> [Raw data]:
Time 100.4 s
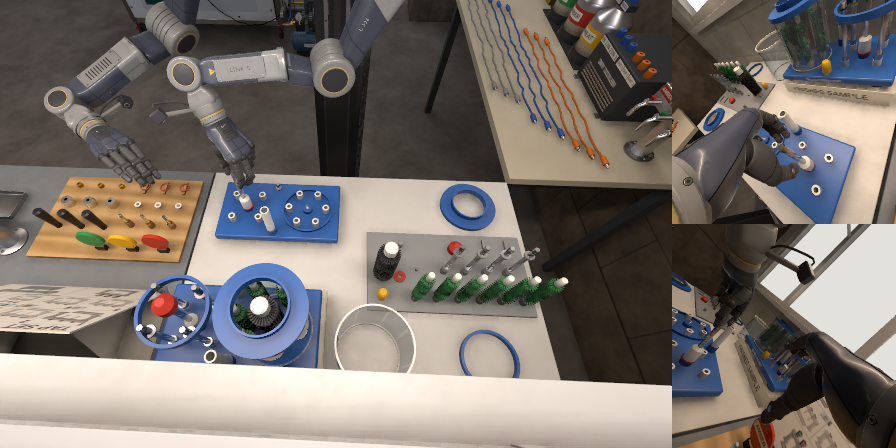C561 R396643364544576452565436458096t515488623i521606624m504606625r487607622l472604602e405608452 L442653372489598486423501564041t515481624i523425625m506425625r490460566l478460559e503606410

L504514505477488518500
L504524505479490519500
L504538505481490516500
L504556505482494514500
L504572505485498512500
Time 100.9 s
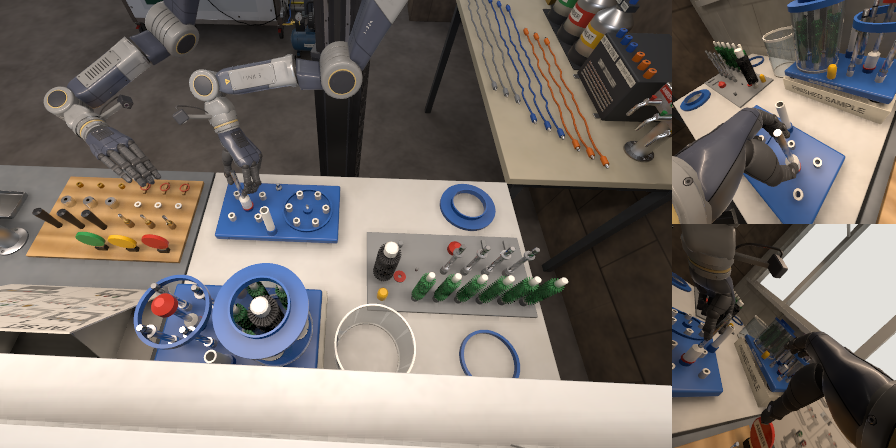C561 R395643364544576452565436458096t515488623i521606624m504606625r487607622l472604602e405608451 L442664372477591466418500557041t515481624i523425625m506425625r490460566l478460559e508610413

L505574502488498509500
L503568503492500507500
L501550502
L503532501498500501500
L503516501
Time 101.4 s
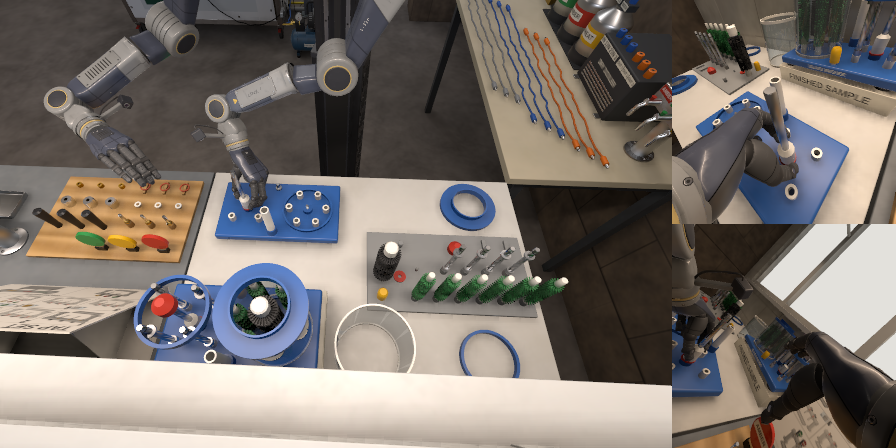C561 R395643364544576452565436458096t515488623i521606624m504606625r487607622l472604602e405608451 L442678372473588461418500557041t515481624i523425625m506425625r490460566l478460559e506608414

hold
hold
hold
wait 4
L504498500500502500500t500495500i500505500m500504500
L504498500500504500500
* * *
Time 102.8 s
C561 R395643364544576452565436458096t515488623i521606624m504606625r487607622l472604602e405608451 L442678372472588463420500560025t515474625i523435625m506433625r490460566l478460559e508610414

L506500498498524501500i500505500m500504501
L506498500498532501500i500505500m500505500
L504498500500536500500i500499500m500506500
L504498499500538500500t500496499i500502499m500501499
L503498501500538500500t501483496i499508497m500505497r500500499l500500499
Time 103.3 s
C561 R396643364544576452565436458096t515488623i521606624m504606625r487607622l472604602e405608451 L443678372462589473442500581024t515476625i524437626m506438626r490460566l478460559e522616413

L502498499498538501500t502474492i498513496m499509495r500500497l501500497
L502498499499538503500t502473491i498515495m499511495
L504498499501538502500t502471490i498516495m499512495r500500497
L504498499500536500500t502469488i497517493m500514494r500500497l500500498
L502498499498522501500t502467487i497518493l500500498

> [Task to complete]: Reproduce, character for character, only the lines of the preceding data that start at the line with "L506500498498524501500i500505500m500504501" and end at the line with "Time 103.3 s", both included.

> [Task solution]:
L506500498498524501500i500505500m500504501
L506498500498532501500i500505500m500505500
L504498500500536500500i500499500m500506500
L504498499500538500500t500496499i500502499m500501499
L503498501500538500500t501483496i499508497m500505497r500500499l500500499
Time 103.3 s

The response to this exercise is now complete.